I temi dibattuti sono i più disparati, ciò che rimane costante è la ferrea volontà di imporre la propria idea al conclave, a costo di insulti, punizioni corporali e pubblico scherno.  Vittime preferite delle discussioni, come già prima anticipato, sono gli assenti. Si passa così in rassegna l’elenco dei difetti e delle mancanze del malcapitato di turno, ne si declamano a gran voce le infamanti gesta e si finisce con la stesura di teoremi che ne descrivano il modello comportamentale. Si sprecano i tentativi di comunicare al soggetto sotto esame i risultati di queste dissertazioni tramite messaggi, e-mail con testimonianze in allegato e urla disumane protese a rompere il muro del suono e del decoro. Quello che non si fa più rispetto a qualche anno fa è la messa in opera di oniriche fondamenta, la progettazione di gesta eroiche da attuare in gruppo con l’obbiettivo di sconfiggere il sistema. Sembra strano come gli anni passino anche per i decerebrati.

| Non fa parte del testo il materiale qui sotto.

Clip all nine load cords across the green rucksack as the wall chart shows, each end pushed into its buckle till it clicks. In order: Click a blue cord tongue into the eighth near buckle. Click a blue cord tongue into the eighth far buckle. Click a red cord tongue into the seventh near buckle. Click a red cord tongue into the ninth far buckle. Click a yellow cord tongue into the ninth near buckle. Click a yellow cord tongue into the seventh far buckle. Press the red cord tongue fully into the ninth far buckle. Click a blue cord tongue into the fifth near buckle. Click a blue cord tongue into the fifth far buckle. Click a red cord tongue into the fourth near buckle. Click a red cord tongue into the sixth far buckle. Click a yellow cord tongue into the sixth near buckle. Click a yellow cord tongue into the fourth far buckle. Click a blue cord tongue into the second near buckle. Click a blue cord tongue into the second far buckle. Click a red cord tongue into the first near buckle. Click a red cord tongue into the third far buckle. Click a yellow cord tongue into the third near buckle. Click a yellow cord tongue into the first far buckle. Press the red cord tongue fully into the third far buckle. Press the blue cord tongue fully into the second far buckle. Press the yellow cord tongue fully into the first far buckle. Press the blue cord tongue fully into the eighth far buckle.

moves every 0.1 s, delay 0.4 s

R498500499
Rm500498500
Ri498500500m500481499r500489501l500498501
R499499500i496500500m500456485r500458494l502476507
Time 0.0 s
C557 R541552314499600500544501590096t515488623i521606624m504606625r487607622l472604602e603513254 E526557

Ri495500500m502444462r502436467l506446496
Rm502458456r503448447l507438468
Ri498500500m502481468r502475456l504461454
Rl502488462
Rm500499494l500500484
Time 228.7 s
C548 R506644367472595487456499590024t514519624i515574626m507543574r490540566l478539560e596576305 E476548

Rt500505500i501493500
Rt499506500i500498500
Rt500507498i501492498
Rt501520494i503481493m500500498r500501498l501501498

Quella dell’età avanzata è una peculiarità che si nota anche con il progredire della serata. I tentativi di prolungare la notte si fanno sempre più radi, meno convinti e senza argomentazioni. Questi inviti vengono ignorati, non si ricevono risposte convincenti e le facce ruotano in verso opposto al postulante. Devono essere le incombenze del giorno successivo (anche la domenica ha perso quella sua vecchia sacralità), o la zavorra della settimana appena trascorsa, sta di fatto che all’alba manca ancora un’ora e nessuno sembra avere l’intenzione di aspettarla.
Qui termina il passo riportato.